You are running Kruskal's algorithm. You've already added several edges to your MST. The next-lightest remaining edge connects vertex A to vertex B, but both A and B are already in your current tree. What should you do?
AAdd it anyway — Kruskal's always adds the globally lightest available edge.
BSkip it, because adding it would create a cycle in the spanning tree.
CReplace the heaviest edge currently in the tree with this lighter one.
DStop the algorithm — encountering this edge means the MST is complete.
A spanning tree by definition contains no cycles. If A and B are already connected through the current tree, adding another edge between them would create a cycle — violating the tree property. Kruskal's adds edges greedily in weight order BUT only if they don't create a cycle. This cycle-detection step is the key operation, implemented via Union-Find in practice. The algorithm is not done — it continues until n−1 edges have been added.
Question 2 Multiple Choice
Why can Kruskal's and Prim's algorithms find globally optimal MSTs using only local greedy choices, while a greedy approach fails for minimum Hamiltonian paths?
ABecause MST algorithms process a smaller number of edges than Hamiltonian path algorithms.
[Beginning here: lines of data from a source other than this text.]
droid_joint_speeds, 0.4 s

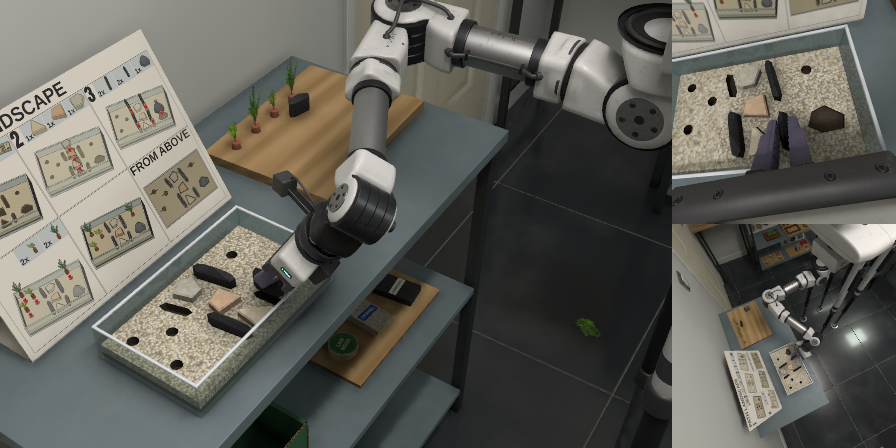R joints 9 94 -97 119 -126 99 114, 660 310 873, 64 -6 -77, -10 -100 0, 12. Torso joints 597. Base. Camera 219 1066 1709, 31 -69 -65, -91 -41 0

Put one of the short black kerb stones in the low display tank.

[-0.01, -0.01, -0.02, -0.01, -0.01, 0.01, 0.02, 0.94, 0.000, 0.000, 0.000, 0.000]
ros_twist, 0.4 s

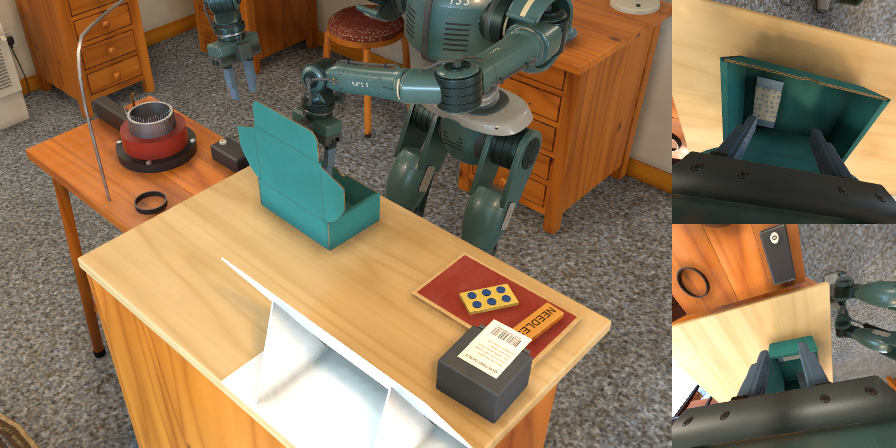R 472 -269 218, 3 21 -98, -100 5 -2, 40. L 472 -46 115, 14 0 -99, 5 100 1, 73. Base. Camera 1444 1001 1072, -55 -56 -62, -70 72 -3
BBecause the cut property provides a local certificate of global optimality: the minimum-weight edge crossing any partition of vertices into two sets must belong to some MST.
CBecause spanning trees are structurally simpler than Hamiltonian paths, making search space exploration easier.
DBecause greedy algorithms are universally correct for graph problems and fail only for non-graph combinatorial problems.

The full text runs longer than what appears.